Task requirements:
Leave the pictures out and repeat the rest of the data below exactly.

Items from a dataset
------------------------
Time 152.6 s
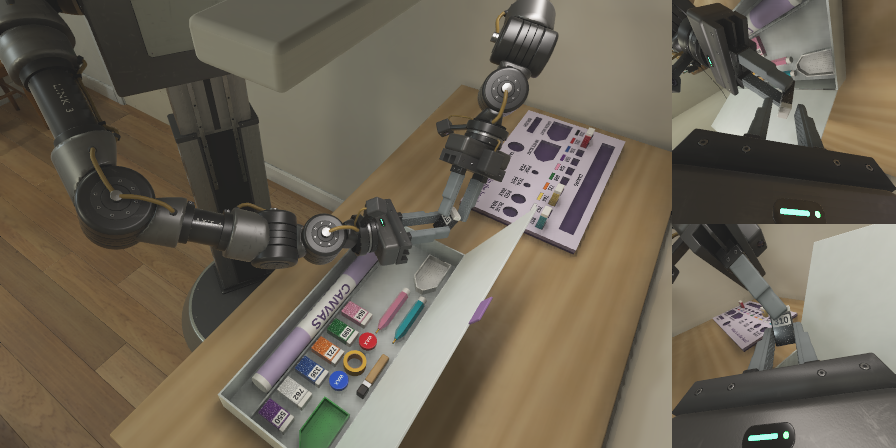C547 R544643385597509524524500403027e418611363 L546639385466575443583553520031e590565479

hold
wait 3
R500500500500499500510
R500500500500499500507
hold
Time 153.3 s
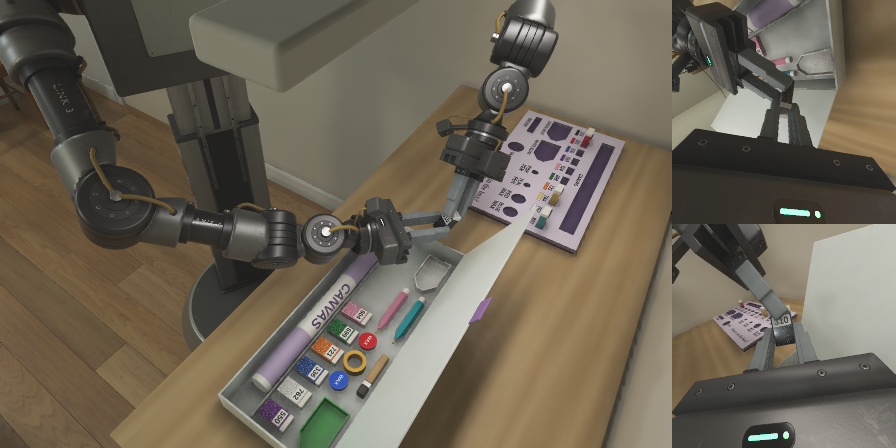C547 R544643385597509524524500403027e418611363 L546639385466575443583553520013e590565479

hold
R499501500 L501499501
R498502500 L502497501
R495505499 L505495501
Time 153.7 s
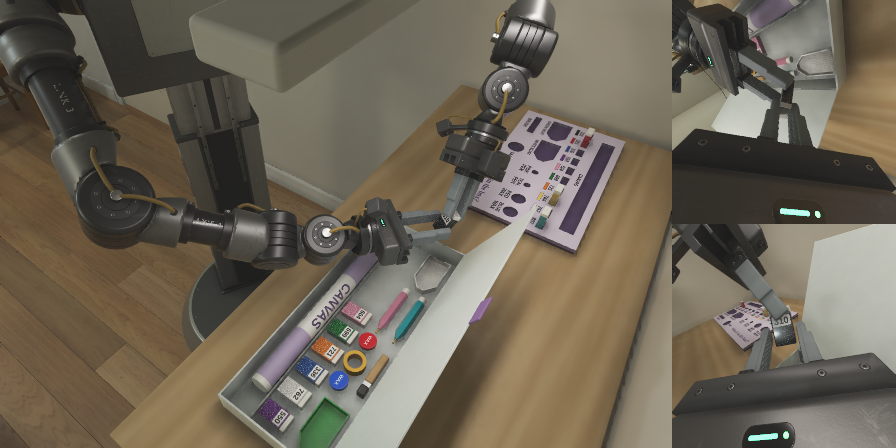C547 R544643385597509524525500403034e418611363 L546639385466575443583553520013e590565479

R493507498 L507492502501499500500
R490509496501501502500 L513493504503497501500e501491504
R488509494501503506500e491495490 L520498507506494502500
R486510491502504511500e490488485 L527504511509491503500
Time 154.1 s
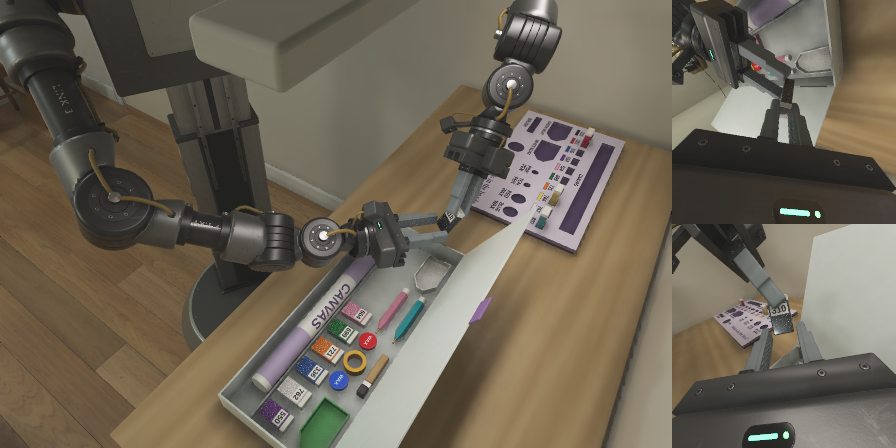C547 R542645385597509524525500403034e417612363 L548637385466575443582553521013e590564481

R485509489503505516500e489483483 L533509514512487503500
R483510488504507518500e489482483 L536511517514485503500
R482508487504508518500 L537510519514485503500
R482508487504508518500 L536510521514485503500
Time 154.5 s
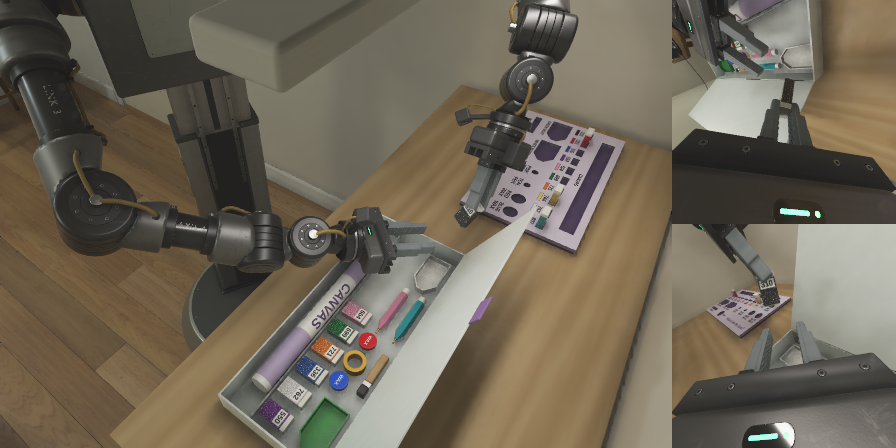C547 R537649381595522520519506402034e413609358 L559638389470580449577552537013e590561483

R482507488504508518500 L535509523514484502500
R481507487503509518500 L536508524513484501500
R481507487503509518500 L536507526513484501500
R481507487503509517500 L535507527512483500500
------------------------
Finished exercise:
Time 152.6 s
C547 R544643385597509524524500403027e418611363 L546639385466575443583553520031e590565479

hold
wait 3
R500500500500499500510
R500500500500499500507
hold
Time 153.3 s
C547 R544643385597509524524500403027e418611363 L546639385466575443583553520013e590565479

hold
R499501500 L501499501
R498502500 L502497501
R495505499 L505495501
Time 153.7 s
C547 R544643385597509524525500403034e418611363 L546639385466575443583553520013e590565479

R493507498 L507492502501499500500
R490509496501501502500 L513493504503497501500e501491504
R488509494501503506500e491495490 L520498507506494502500
R486510491502504511500e490488485 L527504511509491503500
Time 154.1 s
C547 R542645385597509524525500403034e417612363 L548637385466575443582553521013e590564481

R485509489503505516500e489483483 L533509514512487503500
R483510488504507518500e489482483 L536511517514485503500
R482508487504508518500 L537510519514485503500
R482508487504508518500 L536510521514485503500
Time 154.5 s
C547 R537649381595522520519506402034e413609358 L559638389470580449577552537013e590561483

R482507488504508518500 L535509523514484502500
R481507487503509518500 L536508524513484501500
R481507487503509518500 L536507526513484501500
R481507487503509517500 L535507527512483500500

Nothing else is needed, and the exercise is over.